Perform the operation shown below and leave the result in trigonometric form.
[8(cos10° + i sin10°)] [5(cos 200° + i sin 200°)]
[8(cos10° + i sin10°)] [5(cos 200° + i sin 200°)]
= 40(cos10° + i sin10°)(cos 200° + i sin 200°)
= 40 ( cos10cos200 + i(cos10sin200) + i(sin10cos200) + i^2 sin10sin200)
= 40( cos10cos200-sin10sin200 + i(sin10cos200 + cos10sin200) , recall i^2 = -1
= 40( cos(10+200) + i sin(10 + 200) )
= 40 (cos 210 + i sin 210)
= 40(-√3/2 - (1/2) i )
= -20√3 - 20 i
check my arithmetic
or, more directly, using deMoivre:
8cis10 * 5cis200
= 8*5 cis(10+200)
...
To perform the multiplication of complex numbers given in trigonometric form, we can use the following formula:
r₁(cosθ₁ + i sinθ₁) * r₂(cosθ₂ + i sinθ₂) = r₁r₂(cos(θ₁ + θ₂) + i sin(θ₁ + θ₂))

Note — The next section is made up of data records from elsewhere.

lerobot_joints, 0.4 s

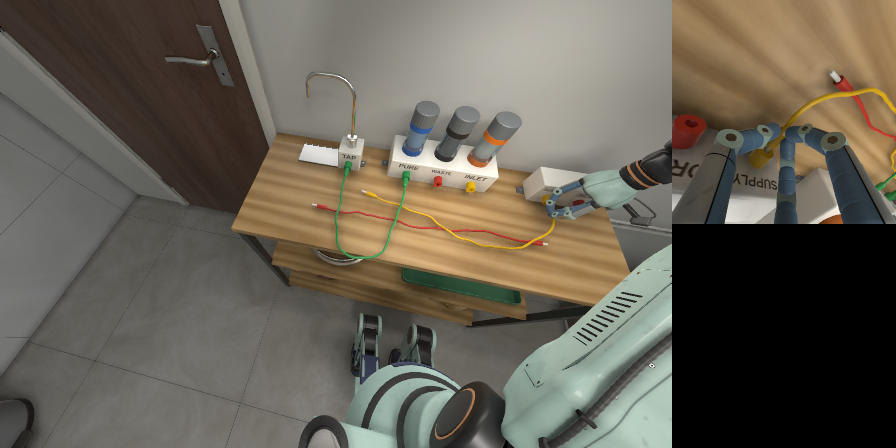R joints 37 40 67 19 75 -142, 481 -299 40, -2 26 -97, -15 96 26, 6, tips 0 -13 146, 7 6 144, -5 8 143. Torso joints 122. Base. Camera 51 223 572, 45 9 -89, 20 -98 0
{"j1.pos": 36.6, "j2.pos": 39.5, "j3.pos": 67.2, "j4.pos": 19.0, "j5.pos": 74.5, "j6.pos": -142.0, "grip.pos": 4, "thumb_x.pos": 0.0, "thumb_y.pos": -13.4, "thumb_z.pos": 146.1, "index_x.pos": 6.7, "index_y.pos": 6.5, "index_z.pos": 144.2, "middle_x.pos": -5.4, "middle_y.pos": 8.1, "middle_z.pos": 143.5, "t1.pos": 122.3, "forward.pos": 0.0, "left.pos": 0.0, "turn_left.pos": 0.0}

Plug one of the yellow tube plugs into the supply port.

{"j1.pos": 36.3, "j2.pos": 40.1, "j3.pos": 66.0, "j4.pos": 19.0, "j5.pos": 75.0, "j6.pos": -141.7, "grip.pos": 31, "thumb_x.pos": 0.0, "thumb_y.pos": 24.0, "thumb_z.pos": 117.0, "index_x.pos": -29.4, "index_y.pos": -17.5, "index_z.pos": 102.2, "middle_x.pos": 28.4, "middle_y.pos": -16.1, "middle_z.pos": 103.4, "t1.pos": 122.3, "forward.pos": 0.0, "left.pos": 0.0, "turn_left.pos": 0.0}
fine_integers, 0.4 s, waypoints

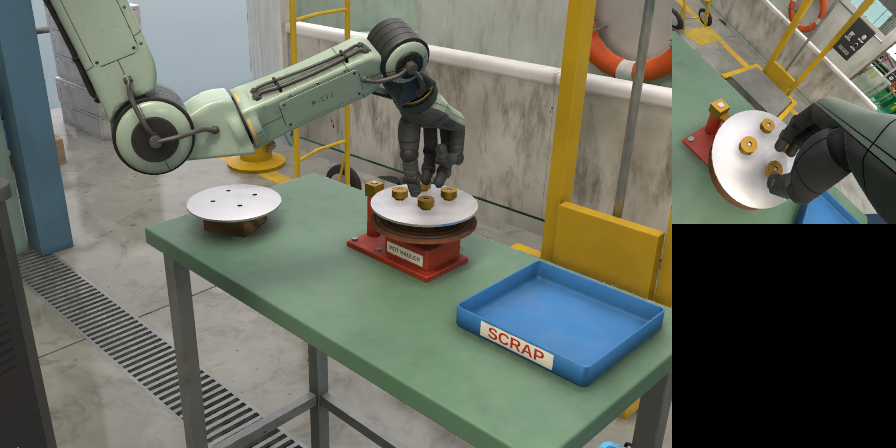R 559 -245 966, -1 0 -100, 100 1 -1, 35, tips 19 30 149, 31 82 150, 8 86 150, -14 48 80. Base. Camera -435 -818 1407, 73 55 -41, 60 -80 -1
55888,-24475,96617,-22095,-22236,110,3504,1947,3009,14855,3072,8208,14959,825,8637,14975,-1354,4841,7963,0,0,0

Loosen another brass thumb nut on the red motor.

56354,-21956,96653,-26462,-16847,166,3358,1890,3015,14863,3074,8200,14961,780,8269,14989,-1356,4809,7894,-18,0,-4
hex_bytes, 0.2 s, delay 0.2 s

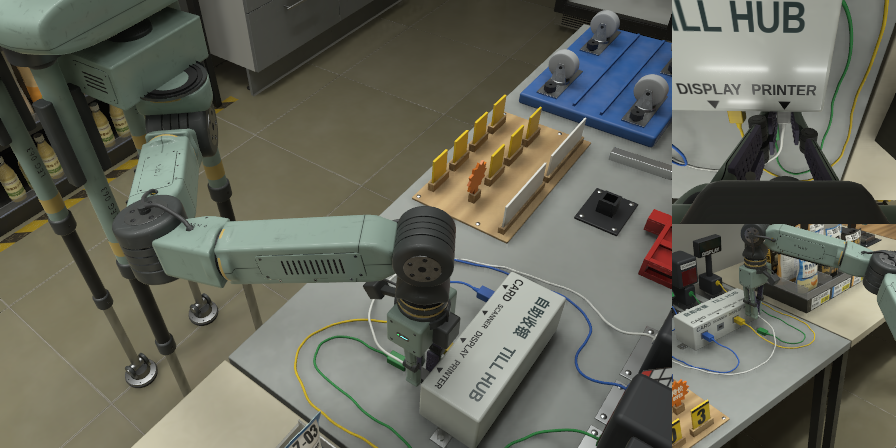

Let's substitute the given values:
r₁ = 8
θ₁ = 10°
r₂ = 5
θ₂ = 200°
Now we can plug in these values into the formula:
8(cos10° + i sin10°) * 5(cos200° + i sin200°) = 8 * 5 (cos(10° + 200°) + i sin(10° + 200°))
Next, we can simplify the expression inside the trigonometric functions:
cos(10° + 200°) = cos(210°)
sin(10° + 200°) = sin(210°)
We can use the trigonometric identities to find the values of cosine and sine:
cos(210°) = -√3/2
sin(210°) = -1/2
Substituting these values back into the formula:
8 * 5 (-√3/2 + i * -1/2)
Multiplying the real and imaginary parts separately:
= 40(-√3/2 + i * -1/2)
= -20√3 + 20i
Therefore, the result of the operation [8(cos10° + i sin10°)] [5(cos200° + i sin200°)] in trigonometric form is -20√3 + 20i.